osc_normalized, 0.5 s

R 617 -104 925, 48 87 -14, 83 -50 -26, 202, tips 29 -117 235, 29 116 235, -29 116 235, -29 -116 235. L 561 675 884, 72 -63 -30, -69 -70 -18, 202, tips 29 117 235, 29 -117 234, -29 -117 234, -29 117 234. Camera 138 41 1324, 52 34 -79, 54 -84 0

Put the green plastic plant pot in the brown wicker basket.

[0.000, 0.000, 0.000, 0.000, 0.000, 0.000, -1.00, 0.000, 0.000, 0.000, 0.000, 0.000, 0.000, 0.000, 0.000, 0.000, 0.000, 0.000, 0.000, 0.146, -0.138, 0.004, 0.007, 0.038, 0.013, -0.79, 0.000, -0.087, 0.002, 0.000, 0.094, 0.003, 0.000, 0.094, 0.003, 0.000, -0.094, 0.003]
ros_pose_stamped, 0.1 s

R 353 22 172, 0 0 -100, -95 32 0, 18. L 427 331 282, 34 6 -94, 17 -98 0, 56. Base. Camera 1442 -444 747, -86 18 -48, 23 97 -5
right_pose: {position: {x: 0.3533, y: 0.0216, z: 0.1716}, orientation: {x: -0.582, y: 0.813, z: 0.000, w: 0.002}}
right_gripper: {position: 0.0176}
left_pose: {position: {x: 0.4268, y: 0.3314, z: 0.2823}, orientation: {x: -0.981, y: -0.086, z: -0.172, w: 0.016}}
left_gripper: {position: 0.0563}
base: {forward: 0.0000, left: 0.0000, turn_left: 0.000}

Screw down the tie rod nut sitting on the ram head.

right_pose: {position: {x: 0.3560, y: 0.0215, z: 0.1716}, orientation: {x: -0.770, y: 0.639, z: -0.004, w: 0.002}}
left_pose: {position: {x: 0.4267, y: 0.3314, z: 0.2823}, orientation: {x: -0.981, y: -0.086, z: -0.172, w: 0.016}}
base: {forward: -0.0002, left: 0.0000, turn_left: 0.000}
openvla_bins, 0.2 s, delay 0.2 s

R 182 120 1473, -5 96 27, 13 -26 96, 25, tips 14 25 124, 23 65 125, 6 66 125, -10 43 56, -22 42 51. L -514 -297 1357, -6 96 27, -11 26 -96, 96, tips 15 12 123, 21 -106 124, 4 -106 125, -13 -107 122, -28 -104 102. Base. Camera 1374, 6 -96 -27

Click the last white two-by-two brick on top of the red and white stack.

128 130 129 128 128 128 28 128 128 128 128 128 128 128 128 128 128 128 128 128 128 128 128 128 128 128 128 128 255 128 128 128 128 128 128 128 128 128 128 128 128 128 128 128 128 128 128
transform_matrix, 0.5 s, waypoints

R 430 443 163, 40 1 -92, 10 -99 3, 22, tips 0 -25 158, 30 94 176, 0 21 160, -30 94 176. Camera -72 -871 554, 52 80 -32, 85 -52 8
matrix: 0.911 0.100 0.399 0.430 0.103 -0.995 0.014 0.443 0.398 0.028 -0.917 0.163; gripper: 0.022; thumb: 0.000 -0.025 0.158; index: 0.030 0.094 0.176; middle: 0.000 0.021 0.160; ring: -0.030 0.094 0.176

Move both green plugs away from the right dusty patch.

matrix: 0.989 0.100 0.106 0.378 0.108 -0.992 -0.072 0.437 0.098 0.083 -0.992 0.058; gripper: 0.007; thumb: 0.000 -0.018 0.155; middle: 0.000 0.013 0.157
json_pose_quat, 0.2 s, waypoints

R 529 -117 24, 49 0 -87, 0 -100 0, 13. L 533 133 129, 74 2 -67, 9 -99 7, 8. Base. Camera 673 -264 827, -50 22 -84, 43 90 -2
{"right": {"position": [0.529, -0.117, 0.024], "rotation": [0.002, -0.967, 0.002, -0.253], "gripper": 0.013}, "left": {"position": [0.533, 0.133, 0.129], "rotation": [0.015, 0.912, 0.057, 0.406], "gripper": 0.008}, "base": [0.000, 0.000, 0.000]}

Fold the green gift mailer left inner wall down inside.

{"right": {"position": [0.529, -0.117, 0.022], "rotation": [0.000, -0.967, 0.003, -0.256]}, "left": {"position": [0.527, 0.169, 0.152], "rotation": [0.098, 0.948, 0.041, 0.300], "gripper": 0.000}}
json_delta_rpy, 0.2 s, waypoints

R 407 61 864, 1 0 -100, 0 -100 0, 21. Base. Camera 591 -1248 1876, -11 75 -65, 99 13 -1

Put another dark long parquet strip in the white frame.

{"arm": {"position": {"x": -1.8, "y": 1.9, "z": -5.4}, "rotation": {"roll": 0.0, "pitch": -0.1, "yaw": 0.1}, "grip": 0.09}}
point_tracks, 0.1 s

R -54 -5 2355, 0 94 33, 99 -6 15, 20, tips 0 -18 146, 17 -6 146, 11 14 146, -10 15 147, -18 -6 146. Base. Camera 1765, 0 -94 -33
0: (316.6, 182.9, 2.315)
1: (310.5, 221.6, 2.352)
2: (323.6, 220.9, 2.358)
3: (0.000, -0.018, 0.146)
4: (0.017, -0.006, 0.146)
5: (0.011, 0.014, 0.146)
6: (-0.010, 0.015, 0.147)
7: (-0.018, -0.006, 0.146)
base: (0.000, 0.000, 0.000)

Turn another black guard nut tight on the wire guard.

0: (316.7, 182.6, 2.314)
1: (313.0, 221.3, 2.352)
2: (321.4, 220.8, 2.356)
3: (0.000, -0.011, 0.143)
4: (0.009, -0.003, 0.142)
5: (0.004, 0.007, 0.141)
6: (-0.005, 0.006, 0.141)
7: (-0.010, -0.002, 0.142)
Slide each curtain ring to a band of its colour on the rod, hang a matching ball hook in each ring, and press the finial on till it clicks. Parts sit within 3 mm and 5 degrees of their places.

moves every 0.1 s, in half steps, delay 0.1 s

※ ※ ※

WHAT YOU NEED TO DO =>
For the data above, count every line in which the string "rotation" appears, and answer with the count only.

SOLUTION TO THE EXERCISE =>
3